This project provides a set of reference implementations to offer several types of Matter device nodes or also a controller.

This package requires Node 16+ for the required Crypto primitives

To better show how to use the library we provide some reference implementations in the examples directory. They are usable as CLI scripts without changes in the first place but are very simple. They are meant to be used as a starting point for your own implementation, or to experiment with Matter at all in a first place.

For BLE usage please also see the matter-node-ble.js README.md for prerequisites and limitations!

The examples provided by this repository show different use cases demonstrating how to build different device types and show various ways to implement and interact with the matter.js structures.

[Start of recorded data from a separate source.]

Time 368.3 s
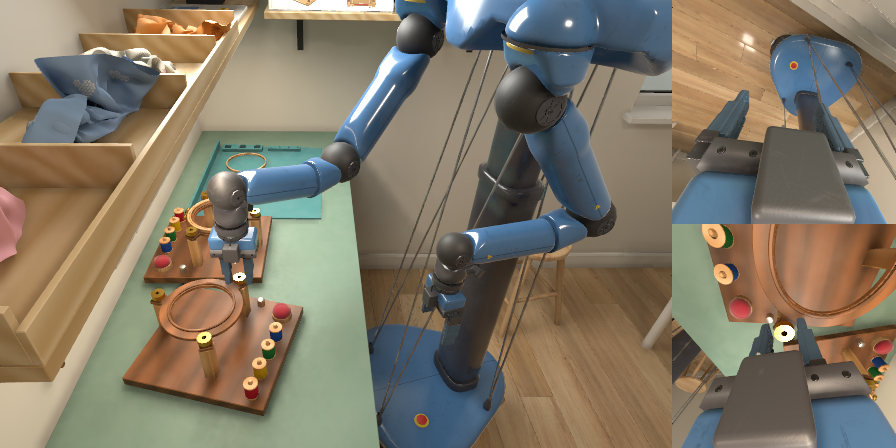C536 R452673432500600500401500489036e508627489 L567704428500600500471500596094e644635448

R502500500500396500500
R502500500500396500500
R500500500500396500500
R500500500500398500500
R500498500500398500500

This section gives an overview regarding what the different examples demonstrate.

[!IMPORTANT] With matter.js 0.8 we introduced a new API that is not compatible with the old API. The new API is more flexible and allows for more complex use cases. The old API is still supported but will be removed in a future release. The examples are provided for both APIs. The new API examples are named without "Legacy" in the filename and the npm run script is named without "-legacy". The old API examples are named with "Legacy" in the filename and the npm run script is named with "-legacy". If you used the old Example scripts and want to just switch to use the new scripts you need to convert the device storage once. Please see below in the section about the "Legacy Storage Converter".

These examples use the matter.js API up to 0.7, which is considered "Legacy" now because it will be replaced by a new API starting with 0.8. The functionality is still working, but should be considered deprecated and will be removed with a later release! The filenames of these examples were adjusted in 0.8 and a "Legacy" was added to the end of the filename and "-legacy" to the npm run script name (exception: DeviceNode is now called DeviceNodeFullLegacy). Other than that they are fully compatible with the pre-0.7 versions also regarding storage location and structure and can be directly used as before.

All examples create a MatterServer instance to add Matter nodes to be announced on a definable port number (default 5540).

• BridgedDevicesNodeLegacy: This example shows how to build a Matter-Bridge that offers multiple OnOff lights and/or sockets as a bridge. It can be configured via command line and allows for the specification of shell commands that will be executed for on and off commands on the numbered devices. For more details, see below.
• ComposedDeviceNodeLegacy: This example shows how to build a "simple" composed device where multiple OnOff lights and sockets are combined as one composed device. The devices are all added on the root level, so no bridge is used. The composed device can be configured via command line and allows for the specification of shell commands that will be executed for on and off commands, on the numbered devices. For more details, see below.
• DeviceNodeFullLegacy: This example shows how to build a simple Device node with just one socket or light endpoint. The shell commands to be executed by on/off commands can be configured via CLI. Additionally, this example also shows how to enable BLE for a device node and tweaks the announcement so that only BLE is announced in the beginning. This example also includes a dummy WifiNetworkCommissioning implementation that simulates Wi-Fi logic for the commissioner. Furthermore it also shows how to handle testEventTrigger calls on the GeneralDiagnostics cluster which might be needed for official device testing cases. It also implements the callbacks where implementers can get information on commissioning changes and session/connection changes to better know the status of the node.
• MultiDeviceNodeLegacy: This example shows how to start multiple Matter nodes on one MatterServer where each node is run on its own Port, but share a single MDNS broadcaster and scanner in order to optimize resources. Each node can be configured via CLI to be an onoff socket or a light. CLI. Options also allow specification of shell commands to be executed for on and off commands.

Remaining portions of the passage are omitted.